To investigate whether HCV can promote CD81 and claudin-1 endocytosis, Huh-7.5 cells were incubated with cell culture-grown HCV particles (HCVcc), and AcGFP.CD81 and claudin-1 internalization was compared to that in mock-infected (control) cells (Fig. 7A). HCVcc promoted a significant increase in intracellular CD81 (21.4%) and claudin-1 (15.2%), resulting in pixel saturation that may underestimate CD81 endocytosis. Heat inactivation or anti-HCV immunoglobulin inhibited HCVcc infectivity (Fig. 7B) and ablated the effect(s) of virus on CD81 and claudin-1 internalization, suggesting that infectious virus is required to initiate receptor endocytosis. We confirmed HCVcc stimulation of endogenous CD81 endocytosis by antibody detection (Fig. 7C). After HCVcc treatment we observed 89% of intracellular CD81 colocalizing with claudin-1 internalized from the plasma membrane (Fig. 7D).

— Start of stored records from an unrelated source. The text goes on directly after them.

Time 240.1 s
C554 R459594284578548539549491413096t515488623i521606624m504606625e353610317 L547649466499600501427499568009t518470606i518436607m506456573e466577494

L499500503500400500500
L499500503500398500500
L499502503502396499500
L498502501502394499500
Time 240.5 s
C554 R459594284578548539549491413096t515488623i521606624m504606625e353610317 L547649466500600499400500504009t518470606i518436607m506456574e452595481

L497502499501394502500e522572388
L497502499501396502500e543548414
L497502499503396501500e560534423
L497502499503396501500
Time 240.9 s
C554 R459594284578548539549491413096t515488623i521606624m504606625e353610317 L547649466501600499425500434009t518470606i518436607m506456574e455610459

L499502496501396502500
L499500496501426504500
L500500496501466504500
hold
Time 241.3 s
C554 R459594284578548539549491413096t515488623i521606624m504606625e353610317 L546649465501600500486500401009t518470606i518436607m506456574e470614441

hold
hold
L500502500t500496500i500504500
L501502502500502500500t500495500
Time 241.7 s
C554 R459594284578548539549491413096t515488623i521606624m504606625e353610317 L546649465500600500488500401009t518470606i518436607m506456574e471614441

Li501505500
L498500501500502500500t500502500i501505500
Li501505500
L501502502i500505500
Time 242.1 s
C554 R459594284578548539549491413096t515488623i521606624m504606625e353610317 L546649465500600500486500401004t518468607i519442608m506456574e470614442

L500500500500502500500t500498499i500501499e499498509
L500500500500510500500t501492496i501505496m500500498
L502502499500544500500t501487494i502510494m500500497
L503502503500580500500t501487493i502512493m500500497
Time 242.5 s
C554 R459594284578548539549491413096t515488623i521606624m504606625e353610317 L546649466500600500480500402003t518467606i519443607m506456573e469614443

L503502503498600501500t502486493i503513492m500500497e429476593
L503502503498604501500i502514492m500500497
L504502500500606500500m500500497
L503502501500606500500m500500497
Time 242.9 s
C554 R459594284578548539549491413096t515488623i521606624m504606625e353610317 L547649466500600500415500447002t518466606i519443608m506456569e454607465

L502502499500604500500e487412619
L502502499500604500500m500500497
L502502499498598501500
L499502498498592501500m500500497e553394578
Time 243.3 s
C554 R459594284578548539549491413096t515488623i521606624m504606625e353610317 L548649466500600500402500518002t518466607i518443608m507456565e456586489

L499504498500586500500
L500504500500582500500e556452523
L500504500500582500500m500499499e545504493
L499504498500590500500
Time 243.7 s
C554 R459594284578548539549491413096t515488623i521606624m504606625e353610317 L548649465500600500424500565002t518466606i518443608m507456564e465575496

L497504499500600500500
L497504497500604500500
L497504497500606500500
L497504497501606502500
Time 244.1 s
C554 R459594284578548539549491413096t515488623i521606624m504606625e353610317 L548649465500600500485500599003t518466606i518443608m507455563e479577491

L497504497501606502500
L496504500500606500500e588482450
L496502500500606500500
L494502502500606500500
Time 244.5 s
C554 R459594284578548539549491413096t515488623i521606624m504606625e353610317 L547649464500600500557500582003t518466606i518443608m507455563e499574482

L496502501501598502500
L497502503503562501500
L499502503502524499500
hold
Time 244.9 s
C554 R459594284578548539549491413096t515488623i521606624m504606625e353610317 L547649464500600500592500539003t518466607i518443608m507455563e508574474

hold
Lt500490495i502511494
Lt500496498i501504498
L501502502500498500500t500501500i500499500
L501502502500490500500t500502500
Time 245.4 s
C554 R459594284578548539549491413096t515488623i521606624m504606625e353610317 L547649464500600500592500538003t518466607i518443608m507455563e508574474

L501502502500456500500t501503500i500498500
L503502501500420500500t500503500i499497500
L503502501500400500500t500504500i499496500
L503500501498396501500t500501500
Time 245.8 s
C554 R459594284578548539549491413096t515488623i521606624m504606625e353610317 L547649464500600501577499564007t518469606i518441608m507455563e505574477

To confirm that this effect was mediated via the virus-encoded glycoproteins, we studied the effect of recombinant soluble HCV E2 glycoprotein (sE2) or lentiviral pseudoparticles expressing HCV E1E2 glycoproteins (HCVpp) or envelope-deficient particles (Env⁻pp) on AcGFP.CD81 internalization in Huh-7.5 cells. Both sE2 and HCVpp induced a significant increase, 15.6 and 27.8%, respectively, in intracellular AcGFP.CD81 compared to Env⁻pp-treated cells (Fig. 8A and B). Furthermore, we confirmed HCVpp stimulation of CD81 (30.9%) and claudin-1 (27.4%) endocytosis by surface biotinylation (Fig. 8C). In conclusion, these data illustrate HCV envelope glycoprotein stimulated CD81 and claudin-1 endocytosis.